資料5 懇談会での意見を踏まえた学部・学科の見直し、ものづくり系学部案に関わる整理(PDF形式 177キロバイト)

会議内容(要旨)

1 開会

冒頭に市長より挨拶。

2 議事

(1)アンケート結果について

事務局から資料2-1~2-4について概要を説明。

(参加者)

 資料2-1のNo.7「あれば良い、進学を希望する学部・学科等」について、高校生では「教育学」や「経済・経営学」、教員の方も「看護学」や「経済・経営学」が上位にきている。これは、教育大や医大、旭川大学といった地元に慣れ親しんだ大学がベースにあるため、こういった学部学科が回答につながっているのではと思う。もし旭川に理科系・工学系の大学があればまた違った回答も得られたのでは。

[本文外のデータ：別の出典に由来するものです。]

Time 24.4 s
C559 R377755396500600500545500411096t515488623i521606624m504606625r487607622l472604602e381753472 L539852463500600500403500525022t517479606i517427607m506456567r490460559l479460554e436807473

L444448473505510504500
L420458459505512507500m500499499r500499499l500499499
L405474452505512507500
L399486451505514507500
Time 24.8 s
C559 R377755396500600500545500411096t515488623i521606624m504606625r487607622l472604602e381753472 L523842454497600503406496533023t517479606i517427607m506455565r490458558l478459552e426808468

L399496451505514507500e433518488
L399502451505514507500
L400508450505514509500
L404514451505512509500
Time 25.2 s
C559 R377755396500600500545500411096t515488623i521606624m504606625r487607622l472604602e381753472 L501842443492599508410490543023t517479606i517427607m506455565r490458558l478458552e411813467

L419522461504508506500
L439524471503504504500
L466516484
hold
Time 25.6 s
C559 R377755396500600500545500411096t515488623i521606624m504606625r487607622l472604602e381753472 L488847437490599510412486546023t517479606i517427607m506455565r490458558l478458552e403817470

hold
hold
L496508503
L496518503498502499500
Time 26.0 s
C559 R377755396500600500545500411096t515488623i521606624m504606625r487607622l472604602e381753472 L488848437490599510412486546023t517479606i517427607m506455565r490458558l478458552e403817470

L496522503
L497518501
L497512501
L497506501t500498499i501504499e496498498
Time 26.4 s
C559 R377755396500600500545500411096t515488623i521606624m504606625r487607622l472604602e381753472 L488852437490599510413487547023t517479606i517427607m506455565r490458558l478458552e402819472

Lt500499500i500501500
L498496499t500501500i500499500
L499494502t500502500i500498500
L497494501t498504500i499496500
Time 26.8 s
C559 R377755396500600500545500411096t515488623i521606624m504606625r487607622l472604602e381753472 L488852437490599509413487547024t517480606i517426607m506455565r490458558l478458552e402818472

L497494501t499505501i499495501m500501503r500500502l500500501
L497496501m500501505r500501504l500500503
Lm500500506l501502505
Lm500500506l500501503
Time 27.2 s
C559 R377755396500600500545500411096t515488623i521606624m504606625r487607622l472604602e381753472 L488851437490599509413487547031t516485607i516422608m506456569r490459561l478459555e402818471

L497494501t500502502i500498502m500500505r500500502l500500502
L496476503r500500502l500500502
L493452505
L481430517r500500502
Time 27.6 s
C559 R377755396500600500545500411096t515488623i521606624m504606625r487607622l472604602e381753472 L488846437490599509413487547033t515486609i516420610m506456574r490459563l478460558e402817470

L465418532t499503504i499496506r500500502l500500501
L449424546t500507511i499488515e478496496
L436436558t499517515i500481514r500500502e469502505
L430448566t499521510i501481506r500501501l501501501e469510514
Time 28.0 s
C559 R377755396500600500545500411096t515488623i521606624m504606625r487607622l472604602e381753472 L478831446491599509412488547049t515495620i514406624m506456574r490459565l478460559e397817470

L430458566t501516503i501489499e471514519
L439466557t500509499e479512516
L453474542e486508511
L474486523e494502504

 No.5の「ものづくり系学部の案について」については、皆さん関心がある結果だと認識したところ。

(参加者)

 感想だが、高校生アンケートの「旭川に公立大学が設置された場合に期待すること」の中で、「世界でも活躍する人材の育成」が4番目だが、市民アンケートや教員アンケートには出てきていない。進路の先生の意識と高校生の意識は、これで見るとかなり違うと感じる。進路の先生は、全員を進学させなければならない、など当面の課題にどうしても目が行きがちである。IT関係にしても建築関係にしても、その生徒がその後大学を卒業する4年後社会がどうなるかというところまで見通せていないように思う。高校生アンケートには若い人の夢が正直に出ており、進路指導の先生は現状の仕事の中からの考えで、高校生や市民の方とは違うということが、資料2-1を拝見して感じたところである。

(部 長)

 設問によっては特徴がそれぞれ出ている。旭川大学ベースの公立大学の設置やものづくり系学部の案については、妥当と概ね妥当を合わせると、否定的な意見よりは大半が肯定的な意見が多いと見ることもできる。

(2)有識者懇談会報告書(案)について

事務局から資料3-1について概要を説明。

(参加者)

 報告書(案)39ページ「(2)ものづくり系学部等について」の4行目に、市民の会の案は技術を身につけるといった視点が特徴的であり、市の案は幅広い汎用的な人材を育成するといった視点が特徴的であるとあるが、市民の会の案も技術を身につけるだけではない。旭川の特徴的産業である家具といったものがあり、企業も多くあるため、連携して技術を身につけやすい。同じように機械金属についても、そうした企業と連携して技術研修を一緒にやれると思う。そうしたものをベースにはするが、あくまでも技術者を育てるのではなく、もっと幅広いニーズに対応できる、マネジメント能力のある人材を育てていきたいという思いがあるので、誤解を招かない表現にしていただければと思う。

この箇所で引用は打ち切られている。